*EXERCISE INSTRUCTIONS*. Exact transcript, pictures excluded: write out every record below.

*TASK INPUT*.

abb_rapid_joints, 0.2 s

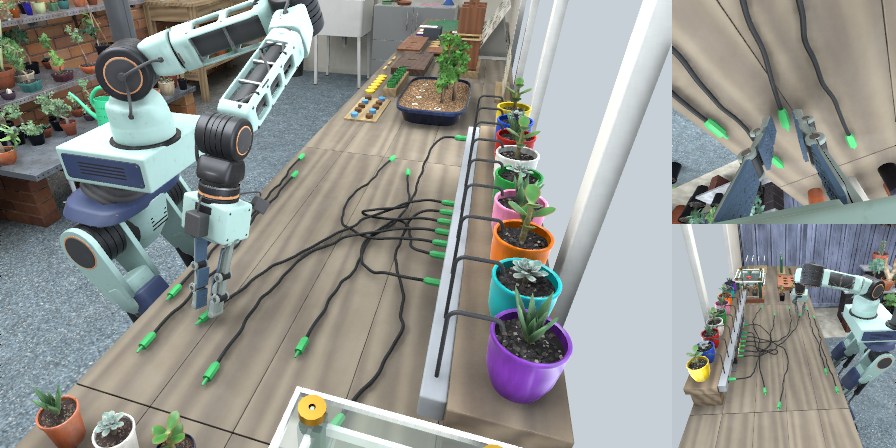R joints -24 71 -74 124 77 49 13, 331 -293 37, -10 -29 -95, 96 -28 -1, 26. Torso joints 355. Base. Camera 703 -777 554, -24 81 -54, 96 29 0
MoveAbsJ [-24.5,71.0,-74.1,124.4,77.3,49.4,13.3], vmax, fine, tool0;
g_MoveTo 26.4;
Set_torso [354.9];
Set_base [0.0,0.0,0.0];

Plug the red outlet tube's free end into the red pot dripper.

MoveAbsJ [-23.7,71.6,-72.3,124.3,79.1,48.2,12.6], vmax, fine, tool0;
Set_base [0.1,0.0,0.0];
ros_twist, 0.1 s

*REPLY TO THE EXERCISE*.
abb_rapid_joints, 0.2 s

R joints -24 71 -74 124 77 49 13, 331 -293 37, -10 -29 -95, 96 -28 -1, 26. Torso joints 355. Base. Camera 703 -777 554, -24 81 -54, 96 29 0
MoveAbsJ [-24.5,71.0,-74.1,124.4,77.3,49.4,13.3], vmax, fine, tool0;
g_MoveTo 26.4;
Set_torso [354.9];
Set_base [0.0,0.0,0.0];

Plug the red outlet tube's free end into the red pot dripper.

MoveAbsJ [-23.7,71.6,-72.3,124.3,79.1,48.2,12.6], vmax, fine, tool0;
Set_base [0.1,0.0,0.0];
ros_twist, 0.1 s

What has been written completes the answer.